Where Will Oil Go Next

Last week, I was buying Puts on Exxon Mobil Corporation (NYSE: XOM).

The trade worked exactly as planned.

This is my new setup.

The de-escalation narrative pushed oil stocks lower, and anyone positioned correctly made money on the way down.

But I just made an opposite trade on a different oil stock…

It’s the same sector, in the opposite direction, and I won again.

That might sound confusing. I’ll explain everything.

This is exactly how I trade the hottest sector in the market right now.

Oil Price Swings

I don’t buy the happy-ending story for the war just yet.

We’ve already seen a lot of volatility and very few signs of de-escalation.

Trump posts about “great progress” in peace talks, and oil prices drop lower. Then Iran contradicts everything, tensions pick back up, and oil rips higher again.

This has already happened a few times since the war began on February 27…

Most traders will get eaten by the whipsaw as they try to guess which headline will come out next.

I’m not guessing about headlines. I’m watching the chart, waiting for the move to get overextended, and positioning for a pullback or rally.

That’s exactly what happened with XOM and OXY.

Here’s the move I covered on XOM.

When XOM got overextended to the upside, and Trump started boasting of peace talks, I rode the momentum lower.

Then, I saw that OXY sold off on March 31 and April 1 as Iran denied Trump’s claims, and I traded the rally.

Here’s XOM as it fell lower:

XOM chart multi-day, 1-minute candles Source: StocksToTrade

Here’s OXY as it rallied on April 2:

OXY chart multi-day, 1-minute candles Source: StocksToTrade

My OXY Trade

OXY fell lower for multiple days this week after making new highs on March 31 as peace-talk optimism dragged the entire energy sector down.

By the afternoon of April 1, the selloff looked exhausted, OXY was pushing back above $62, and it seemed prime for a bounce.

I didn’t need OXY to reverse the entire war-driven selloff. I just needed it to jump a bit. And jump it did.

By the morning of April 2, OXY had pushed from the low $61s back above $65. I exited between 9:30 and 10:30 A.M. EST, right into that strength.

The whole trade lasted less than 24 hours.

Could it have gone higher?
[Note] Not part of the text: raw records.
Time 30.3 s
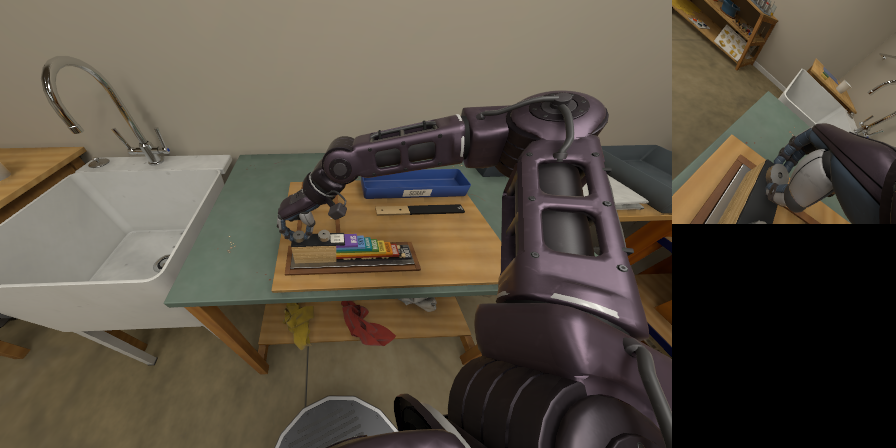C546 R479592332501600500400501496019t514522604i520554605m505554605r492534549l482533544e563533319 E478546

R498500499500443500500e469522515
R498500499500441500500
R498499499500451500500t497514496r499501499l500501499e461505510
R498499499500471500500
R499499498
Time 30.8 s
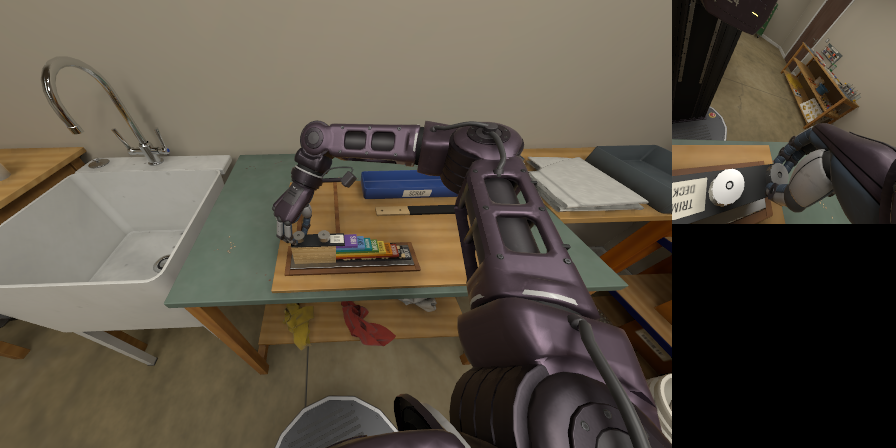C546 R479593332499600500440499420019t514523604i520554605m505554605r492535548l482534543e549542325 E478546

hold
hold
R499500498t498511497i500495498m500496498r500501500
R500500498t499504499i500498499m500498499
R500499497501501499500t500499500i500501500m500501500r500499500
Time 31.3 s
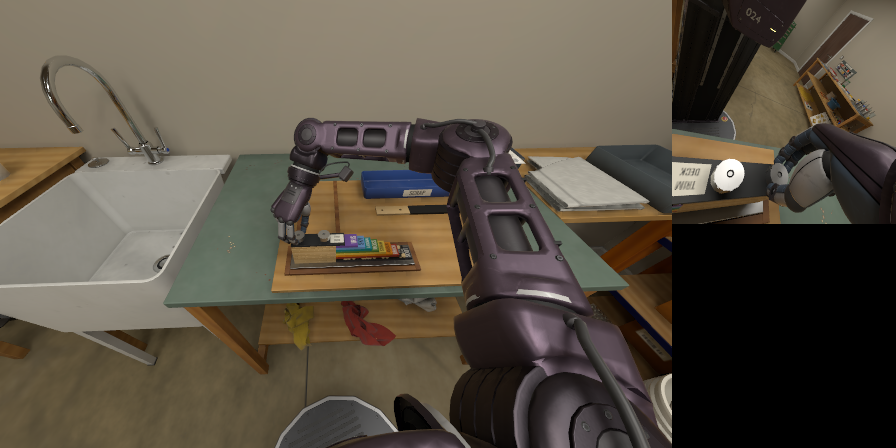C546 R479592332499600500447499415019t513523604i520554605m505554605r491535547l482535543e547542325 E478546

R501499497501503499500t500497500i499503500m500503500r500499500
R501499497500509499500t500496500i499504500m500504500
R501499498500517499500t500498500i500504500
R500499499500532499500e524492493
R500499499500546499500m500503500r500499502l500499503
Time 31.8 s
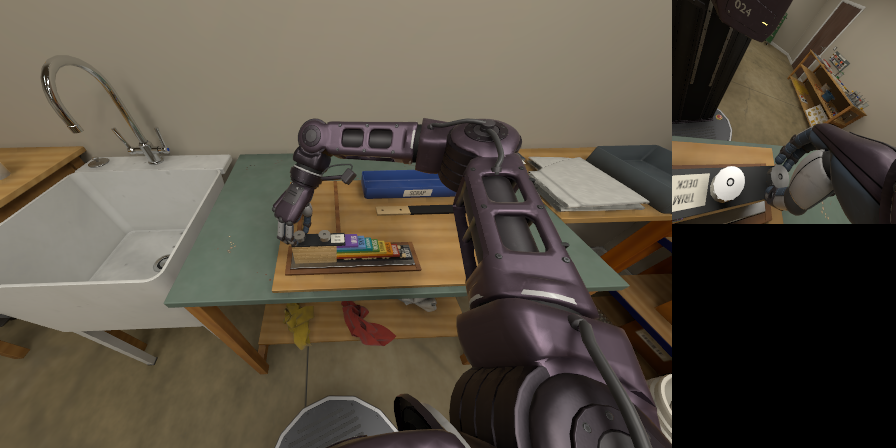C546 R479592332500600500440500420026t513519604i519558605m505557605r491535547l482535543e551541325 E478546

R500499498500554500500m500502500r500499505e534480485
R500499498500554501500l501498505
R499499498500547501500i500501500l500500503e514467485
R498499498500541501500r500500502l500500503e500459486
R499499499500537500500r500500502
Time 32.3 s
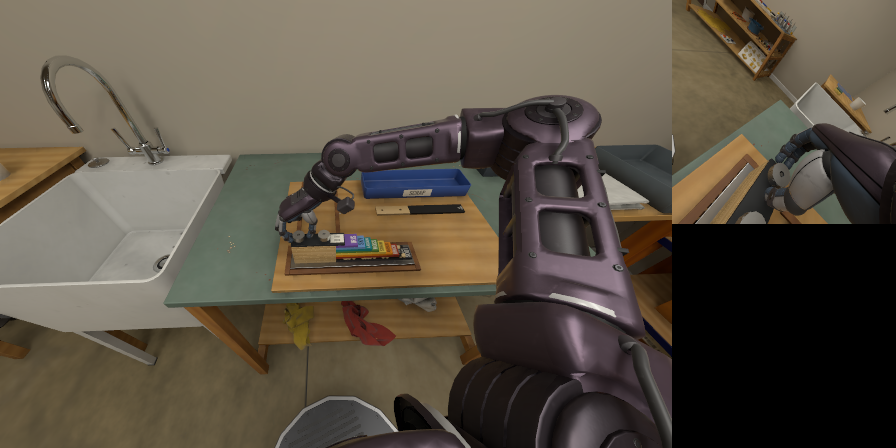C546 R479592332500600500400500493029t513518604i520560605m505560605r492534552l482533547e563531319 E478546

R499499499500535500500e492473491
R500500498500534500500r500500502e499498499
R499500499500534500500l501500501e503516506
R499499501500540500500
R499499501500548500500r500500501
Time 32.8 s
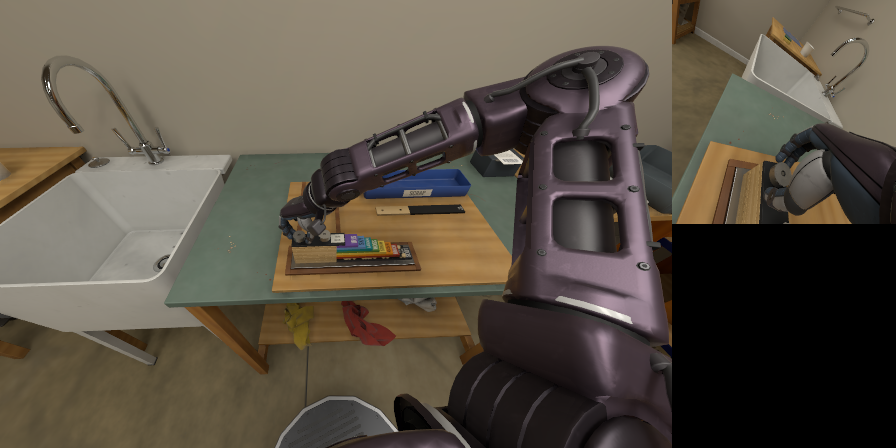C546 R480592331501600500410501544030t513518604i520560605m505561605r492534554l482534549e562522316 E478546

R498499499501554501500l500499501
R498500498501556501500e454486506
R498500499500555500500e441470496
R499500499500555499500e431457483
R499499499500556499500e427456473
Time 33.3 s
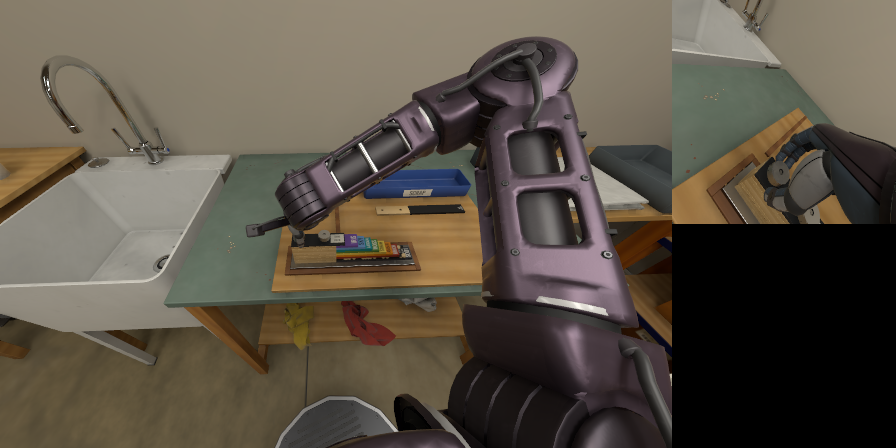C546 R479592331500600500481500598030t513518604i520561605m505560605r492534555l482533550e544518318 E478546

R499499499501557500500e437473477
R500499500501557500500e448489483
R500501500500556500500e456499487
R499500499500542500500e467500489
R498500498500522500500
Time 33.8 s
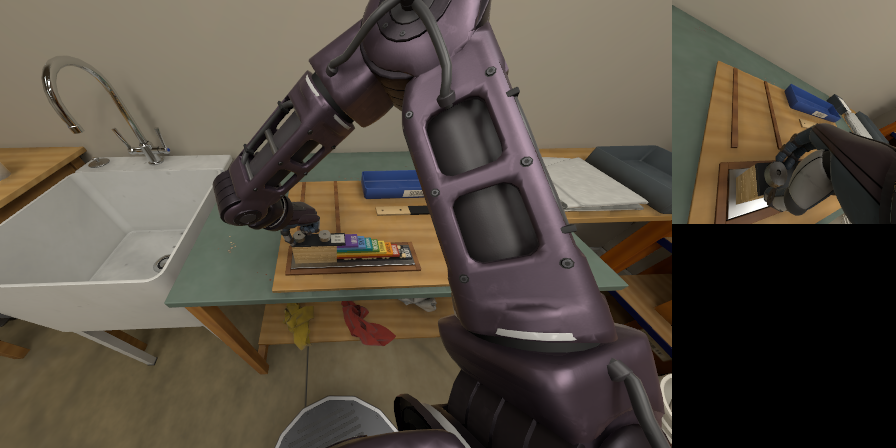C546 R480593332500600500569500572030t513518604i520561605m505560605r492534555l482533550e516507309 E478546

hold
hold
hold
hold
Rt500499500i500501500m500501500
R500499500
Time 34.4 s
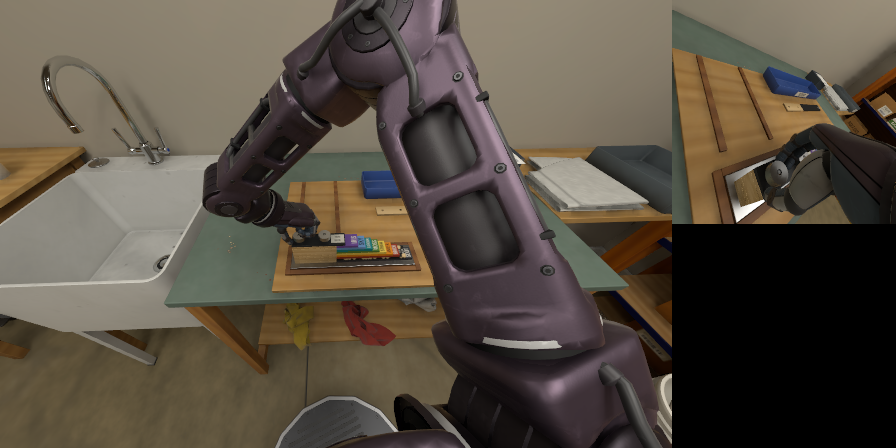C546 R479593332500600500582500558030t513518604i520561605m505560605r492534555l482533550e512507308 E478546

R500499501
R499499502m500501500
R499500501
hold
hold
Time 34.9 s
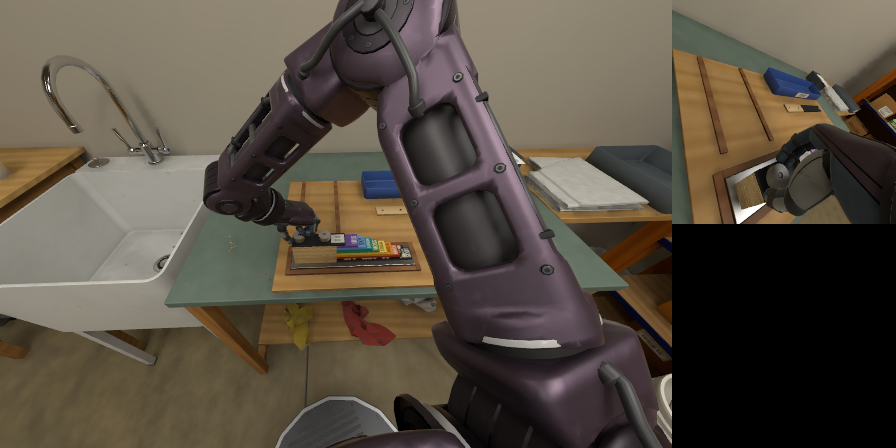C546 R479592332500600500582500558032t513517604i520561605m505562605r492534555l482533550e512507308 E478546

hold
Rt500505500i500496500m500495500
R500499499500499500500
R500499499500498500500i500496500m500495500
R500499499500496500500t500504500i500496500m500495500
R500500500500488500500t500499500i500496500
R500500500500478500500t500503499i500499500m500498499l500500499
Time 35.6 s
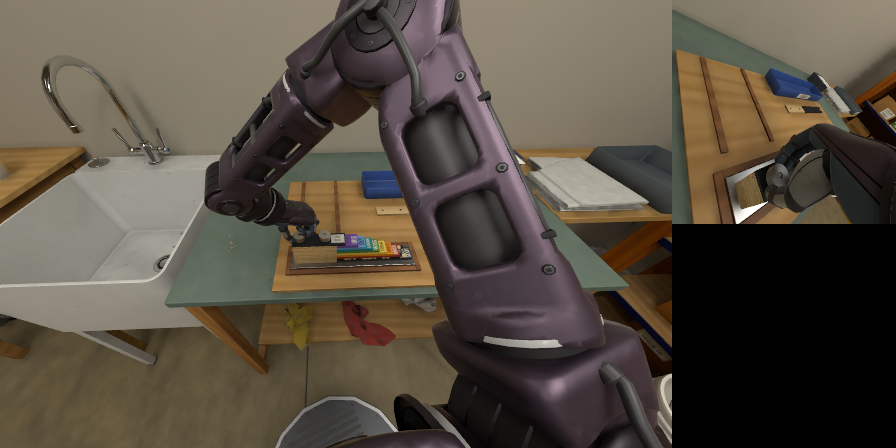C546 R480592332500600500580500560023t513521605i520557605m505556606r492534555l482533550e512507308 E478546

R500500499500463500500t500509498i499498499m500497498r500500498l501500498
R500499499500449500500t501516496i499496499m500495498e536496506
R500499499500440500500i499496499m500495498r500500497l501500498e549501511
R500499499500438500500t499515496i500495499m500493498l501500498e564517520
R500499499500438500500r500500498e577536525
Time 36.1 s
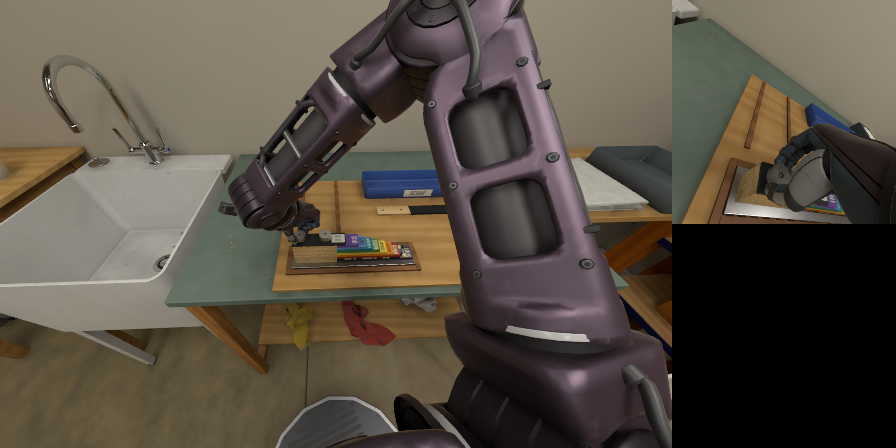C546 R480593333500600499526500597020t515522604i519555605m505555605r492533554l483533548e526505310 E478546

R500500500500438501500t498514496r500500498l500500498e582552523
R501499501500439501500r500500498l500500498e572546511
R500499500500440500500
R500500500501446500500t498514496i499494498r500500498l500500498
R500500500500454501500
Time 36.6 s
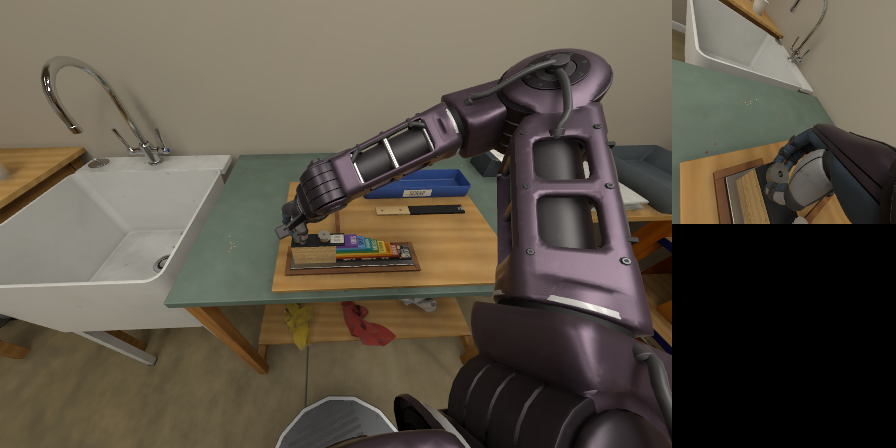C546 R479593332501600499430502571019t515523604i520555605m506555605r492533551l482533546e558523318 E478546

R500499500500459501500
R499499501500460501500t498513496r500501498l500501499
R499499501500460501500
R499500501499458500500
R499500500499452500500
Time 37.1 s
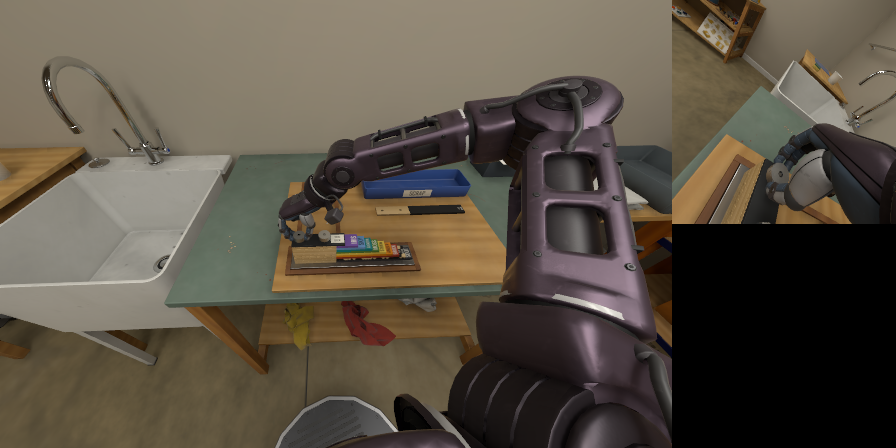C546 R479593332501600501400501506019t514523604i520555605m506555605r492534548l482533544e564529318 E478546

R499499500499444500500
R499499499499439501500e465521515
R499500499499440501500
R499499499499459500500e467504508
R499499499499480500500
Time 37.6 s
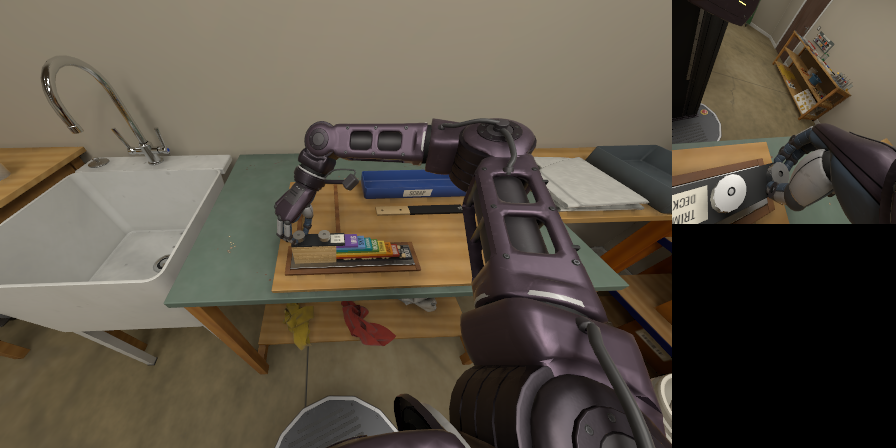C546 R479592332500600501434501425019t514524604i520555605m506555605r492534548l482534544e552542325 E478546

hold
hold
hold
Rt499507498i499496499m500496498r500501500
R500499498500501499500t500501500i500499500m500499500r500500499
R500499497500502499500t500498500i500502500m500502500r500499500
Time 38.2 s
Maybe. But that’s not the point. The point is, we got out with gains before Trump’s next Truth Social post could destroy our thesis.

Why This Works

Here’s what most traders miss about this war…

The Iran conflict hasn’t created a one-directional oil trade. It’s created a pendulum.

Peace talks push prices down. Escalation brings prices back up. Back and forth, back and forth.

And every swing is a tradeable opportunity, if you know what to look for…

Early this week, the pendulum swung toward de-escalation. Puts on XOM made sense. But then the pendulum swung too far, the selloff got overextended, and Calls made sense.

I’m not bullish or bearish on oil. I’m just trading the ebb and flow of the most volatile sector in the market. And options are the perfect tool for it.

I’m not done with oil.

The war isn’t over. The peace talks are still chaotic.

This pendulum is going to keep swinging, and I’ll be ready on both sides of it.

Stay Street Smart,
Jeff Zananiri

*Past performance does not indicate future results, Not typical.